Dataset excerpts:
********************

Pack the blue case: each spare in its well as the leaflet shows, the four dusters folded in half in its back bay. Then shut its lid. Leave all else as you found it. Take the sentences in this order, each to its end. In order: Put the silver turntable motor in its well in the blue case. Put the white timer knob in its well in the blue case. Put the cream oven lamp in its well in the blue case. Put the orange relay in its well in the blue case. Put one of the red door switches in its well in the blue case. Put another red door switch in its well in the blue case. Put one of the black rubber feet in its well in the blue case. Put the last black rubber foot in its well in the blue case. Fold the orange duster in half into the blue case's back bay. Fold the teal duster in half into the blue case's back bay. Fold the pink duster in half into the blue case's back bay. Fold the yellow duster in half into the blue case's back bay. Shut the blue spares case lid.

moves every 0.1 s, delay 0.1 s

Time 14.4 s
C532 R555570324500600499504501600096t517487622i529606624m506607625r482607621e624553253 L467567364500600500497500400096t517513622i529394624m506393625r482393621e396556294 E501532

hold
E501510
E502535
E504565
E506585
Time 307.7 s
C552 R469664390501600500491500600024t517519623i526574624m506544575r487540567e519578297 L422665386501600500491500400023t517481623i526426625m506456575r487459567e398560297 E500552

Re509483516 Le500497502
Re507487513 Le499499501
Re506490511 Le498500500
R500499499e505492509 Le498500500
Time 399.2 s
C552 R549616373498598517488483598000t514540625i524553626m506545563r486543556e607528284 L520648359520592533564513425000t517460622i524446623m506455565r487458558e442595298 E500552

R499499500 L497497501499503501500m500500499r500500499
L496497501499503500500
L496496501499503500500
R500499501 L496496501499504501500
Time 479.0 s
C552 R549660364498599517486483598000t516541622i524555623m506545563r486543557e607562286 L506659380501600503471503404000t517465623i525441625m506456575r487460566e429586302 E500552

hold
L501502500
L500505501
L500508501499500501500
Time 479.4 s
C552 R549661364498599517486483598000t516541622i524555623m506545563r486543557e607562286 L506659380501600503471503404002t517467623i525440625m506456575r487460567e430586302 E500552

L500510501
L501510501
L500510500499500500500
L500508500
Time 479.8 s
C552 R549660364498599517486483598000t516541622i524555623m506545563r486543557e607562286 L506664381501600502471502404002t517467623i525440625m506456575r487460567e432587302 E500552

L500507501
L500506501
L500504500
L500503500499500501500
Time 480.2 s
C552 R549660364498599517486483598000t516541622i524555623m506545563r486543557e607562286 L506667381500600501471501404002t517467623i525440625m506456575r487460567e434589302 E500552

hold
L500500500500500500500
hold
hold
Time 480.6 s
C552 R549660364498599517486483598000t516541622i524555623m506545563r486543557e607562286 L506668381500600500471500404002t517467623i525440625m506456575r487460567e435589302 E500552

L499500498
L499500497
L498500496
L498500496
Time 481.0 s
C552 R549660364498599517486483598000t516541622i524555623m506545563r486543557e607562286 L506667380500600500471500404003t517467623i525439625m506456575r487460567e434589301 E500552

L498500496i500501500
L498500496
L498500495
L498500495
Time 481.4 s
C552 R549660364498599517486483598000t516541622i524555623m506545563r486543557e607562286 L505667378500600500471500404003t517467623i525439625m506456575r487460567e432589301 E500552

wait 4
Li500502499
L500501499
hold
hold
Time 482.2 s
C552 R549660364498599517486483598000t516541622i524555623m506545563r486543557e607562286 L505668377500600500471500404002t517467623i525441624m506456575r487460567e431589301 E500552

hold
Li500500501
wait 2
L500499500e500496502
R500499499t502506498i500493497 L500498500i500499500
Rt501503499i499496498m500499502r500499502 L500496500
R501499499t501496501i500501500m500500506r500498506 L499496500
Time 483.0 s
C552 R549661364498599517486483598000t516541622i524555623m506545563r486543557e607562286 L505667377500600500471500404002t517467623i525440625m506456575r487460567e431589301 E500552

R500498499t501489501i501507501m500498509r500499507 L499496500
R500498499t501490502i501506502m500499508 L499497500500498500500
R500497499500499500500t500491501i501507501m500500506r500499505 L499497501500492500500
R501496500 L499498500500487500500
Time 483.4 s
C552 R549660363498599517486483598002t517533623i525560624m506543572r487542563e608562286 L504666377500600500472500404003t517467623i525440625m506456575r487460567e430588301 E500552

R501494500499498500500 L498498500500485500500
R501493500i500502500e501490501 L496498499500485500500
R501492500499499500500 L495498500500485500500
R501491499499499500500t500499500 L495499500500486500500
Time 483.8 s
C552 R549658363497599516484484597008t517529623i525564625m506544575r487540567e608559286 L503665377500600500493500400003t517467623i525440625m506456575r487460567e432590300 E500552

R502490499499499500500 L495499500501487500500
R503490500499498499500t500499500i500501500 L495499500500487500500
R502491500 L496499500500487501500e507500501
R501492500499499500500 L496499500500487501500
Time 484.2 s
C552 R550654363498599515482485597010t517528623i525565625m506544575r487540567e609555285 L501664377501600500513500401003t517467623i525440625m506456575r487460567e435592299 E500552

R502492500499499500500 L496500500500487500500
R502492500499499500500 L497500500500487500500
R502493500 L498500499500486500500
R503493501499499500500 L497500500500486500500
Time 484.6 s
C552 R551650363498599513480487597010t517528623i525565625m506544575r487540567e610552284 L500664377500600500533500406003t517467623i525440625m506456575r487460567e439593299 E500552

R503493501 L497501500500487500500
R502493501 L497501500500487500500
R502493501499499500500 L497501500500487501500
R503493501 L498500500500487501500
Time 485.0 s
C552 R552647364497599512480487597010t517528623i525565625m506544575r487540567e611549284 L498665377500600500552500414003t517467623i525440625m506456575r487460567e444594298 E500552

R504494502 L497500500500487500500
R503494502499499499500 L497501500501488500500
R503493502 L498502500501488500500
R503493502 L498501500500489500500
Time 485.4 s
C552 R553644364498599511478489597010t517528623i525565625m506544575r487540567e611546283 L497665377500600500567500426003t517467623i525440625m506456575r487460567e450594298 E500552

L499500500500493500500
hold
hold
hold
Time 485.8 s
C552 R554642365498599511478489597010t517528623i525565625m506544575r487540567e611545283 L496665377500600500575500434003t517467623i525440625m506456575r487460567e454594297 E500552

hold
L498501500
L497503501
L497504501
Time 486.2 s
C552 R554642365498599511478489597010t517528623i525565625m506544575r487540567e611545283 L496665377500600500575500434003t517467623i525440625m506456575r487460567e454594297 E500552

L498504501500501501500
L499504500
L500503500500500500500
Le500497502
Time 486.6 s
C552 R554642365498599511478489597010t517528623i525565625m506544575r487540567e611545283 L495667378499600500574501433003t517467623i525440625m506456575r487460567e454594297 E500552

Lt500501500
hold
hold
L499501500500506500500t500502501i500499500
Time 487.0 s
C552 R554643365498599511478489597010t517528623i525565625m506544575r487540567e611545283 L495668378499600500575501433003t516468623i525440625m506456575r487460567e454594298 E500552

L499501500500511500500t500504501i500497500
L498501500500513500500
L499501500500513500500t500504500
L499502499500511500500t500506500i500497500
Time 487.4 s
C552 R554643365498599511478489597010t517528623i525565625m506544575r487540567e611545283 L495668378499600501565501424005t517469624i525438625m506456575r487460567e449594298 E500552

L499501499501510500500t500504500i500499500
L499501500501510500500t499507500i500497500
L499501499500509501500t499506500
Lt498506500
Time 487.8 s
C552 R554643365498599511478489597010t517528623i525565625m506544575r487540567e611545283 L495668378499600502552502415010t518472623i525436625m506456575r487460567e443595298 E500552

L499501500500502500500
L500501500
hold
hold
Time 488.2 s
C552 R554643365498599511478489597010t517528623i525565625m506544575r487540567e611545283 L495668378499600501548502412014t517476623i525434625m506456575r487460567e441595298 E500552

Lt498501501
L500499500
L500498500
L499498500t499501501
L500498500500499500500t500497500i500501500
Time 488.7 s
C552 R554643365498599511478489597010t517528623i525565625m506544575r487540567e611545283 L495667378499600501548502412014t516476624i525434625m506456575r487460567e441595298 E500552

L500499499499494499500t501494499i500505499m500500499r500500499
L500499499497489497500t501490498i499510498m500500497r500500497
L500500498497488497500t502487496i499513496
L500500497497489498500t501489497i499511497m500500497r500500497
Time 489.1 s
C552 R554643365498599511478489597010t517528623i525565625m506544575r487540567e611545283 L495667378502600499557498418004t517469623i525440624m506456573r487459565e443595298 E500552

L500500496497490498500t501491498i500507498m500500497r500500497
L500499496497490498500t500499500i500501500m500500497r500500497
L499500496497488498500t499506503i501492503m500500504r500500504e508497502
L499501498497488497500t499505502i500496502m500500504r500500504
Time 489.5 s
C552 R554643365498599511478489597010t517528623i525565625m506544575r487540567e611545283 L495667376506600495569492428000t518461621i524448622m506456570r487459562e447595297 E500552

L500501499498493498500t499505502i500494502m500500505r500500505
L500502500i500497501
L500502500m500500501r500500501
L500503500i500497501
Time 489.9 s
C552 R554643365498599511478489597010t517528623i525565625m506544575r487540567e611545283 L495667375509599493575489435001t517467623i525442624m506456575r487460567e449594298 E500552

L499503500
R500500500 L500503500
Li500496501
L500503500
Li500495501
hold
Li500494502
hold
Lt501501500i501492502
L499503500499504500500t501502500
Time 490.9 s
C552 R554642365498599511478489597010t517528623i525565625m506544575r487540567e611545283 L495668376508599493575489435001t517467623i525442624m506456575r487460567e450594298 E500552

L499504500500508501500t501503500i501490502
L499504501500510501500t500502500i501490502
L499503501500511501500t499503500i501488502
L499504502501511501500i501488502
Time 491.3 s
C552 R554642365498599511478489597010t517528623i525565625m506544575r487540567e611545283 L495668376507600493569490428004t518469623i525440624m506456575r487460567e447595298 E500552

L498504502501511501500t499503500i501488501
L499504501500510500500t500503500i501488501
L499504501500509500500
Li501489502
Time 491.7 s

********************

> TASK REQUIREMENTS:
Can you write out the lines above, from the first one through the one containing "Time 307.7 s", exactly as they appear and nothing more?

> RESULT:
Pack the blue case: each spare in its well as the leaflet shows, the four dusters folded in half in its back bay. Then shut its lid. Leave all else as you found it. Take the sentences in this order, each to its end. In order: Put the silver turntable motor in its well in the blue case. Put the white timer knob in its well in the blue case. Put the cream oven lamp in its well in the blue case. Put the orange relay in its well in the blue case. Put one of the red door switches in its well in the blue case. Put another red door switch in its well in the blue case. Put one of the black rubber feet in its well in the blue case. Put the last black rubber foot in its well in the blue case. Fold the orange duster in half into the blue case's back bay. Fold the teal duster in half into the blue case's back bay. Fold the pink duster in half into the blue case's back bay. Fold the yellow duster in half into the blue case's back bay. Shut the blue spares case lid.

moves every 0.1 s, delay 0.1 s

Time 14.4 s
C532 R555570324500600499504501600096t517487622i529606624m506607625r482607621e624553253 L467567364500600500497500400096t517513622i529394624m506393625r482393621e396556294 E501532

hold
E501510
E502535
E504565
E506585
Time 307.7 s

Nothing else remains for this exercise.